You don't need a crystal ball to figure this out. Just take a look at the facts when states align with casinos and not just govern them. Michigan, Illinois, Maine, Iowa and now New York. NY just invested $500 million in NYRA with the understanding, Aqueduct will close after Belmont is complete. Gural, approaching 90 years old sold the property in a leaseback deal at Tioga. Freehold, will soon be a housing and retail project. All the positive tests and the states refuse to do anything but hand out fines and keep everything on an administrative level. Once HISA in its current form pulls harness racing under its umbrella the costs to owners and trainers may make it difficult or impossible to continue. With no leadership from harness racing as well as no unity, the game will see just how a self appointed government agency with supreme power operates. They will out power and out spend you to do as they please.

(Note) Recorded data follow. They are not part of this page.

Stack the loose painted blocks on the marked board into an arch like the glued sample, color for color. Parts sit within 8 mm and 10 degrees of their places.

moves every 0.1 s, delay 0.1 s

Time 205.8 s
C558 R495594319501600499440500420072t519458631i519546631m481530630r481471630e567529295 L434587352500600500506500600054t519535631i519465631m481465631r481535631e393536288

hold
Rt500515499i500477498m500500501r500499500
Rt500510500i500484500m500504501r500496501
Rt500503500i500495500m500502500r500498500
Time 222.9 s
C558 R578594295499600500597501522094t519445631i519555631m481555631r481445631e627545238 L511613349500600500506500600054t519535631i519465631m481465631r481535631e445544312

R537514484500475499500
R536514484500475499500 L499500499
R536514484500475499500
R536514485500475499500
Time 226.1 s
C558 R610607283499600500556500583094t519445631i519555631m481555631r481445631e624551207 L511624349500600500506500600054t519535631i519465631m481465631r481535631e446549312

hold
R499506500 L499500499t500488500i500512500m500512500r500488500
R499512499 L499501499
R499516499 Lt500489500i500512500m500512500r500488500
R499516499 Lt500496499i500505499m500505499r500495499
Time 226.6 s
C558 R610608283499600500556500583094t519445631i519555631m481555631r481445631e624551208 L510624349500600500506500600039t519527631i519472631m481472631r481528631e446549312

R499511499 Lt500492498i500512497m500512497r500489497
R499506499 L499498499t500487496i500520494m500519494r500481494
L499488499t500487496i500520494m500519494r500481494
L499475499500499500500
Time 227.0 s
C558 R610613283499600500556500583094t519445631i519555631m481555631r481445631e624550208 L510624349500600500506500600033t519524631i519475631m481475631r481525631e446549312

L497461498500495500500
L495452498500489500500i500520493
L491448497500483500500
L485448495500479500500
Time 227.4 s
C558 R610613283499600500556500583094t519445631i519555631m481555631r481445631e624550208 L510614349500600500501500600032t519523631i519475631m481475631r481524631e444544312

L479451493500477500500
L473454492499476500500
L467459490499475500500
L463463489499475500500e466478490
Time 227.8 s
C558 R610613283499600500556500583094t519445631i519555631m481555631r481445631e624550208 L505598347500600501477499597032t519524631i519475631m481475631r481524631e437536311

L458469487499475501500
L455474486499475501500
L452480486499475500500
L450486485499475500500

Doesn’t the Yonkers casino need the racetrack to operate? I would love it if they didn’t and Yonkers racetrack got shut down today.
There is one glaring oversight: the treatment of therapeutic medications by administrators, judges, and racing stewards/secretaries. Nearly everyone involved in horse racing aims to make money, not purely for the joy of it. To achieve this, trainers—just like in human sports—must use their skills to the best of their ability, which often involves therapeutic medications.These medications, both for humans and horses, should be an accepted part of training. HISA, judges, and stewards misinterpret this and, in doing so, harm the sport. Cheating does NOT involve using therapeutic medications. Penalizing trainers with days off and publicly shaming them erodes public confidence and damages the sport's integrity.Every week, trainers are penalized for therapeutic medications with fines, disqualifications, and severe days off—even HISA imposes life-changing penalties for these meds. This approach is misguided and will continue the slow death of the sport unless it's dealt with through monetary fines/points only.ONLY performance-enhancing drugs (PEDs) should be dealt with severely, with harsh penalties, including life suspensions for blatant cheating.For instance, Per Engblom came up positive with three Class 1 PEDs. If this were HISA, he would get a competitive ban until the matter was cleared up. In our society, if you face a capital charge, you don't get to walk the streets. But in harness racing, you get to continue like nothing happened.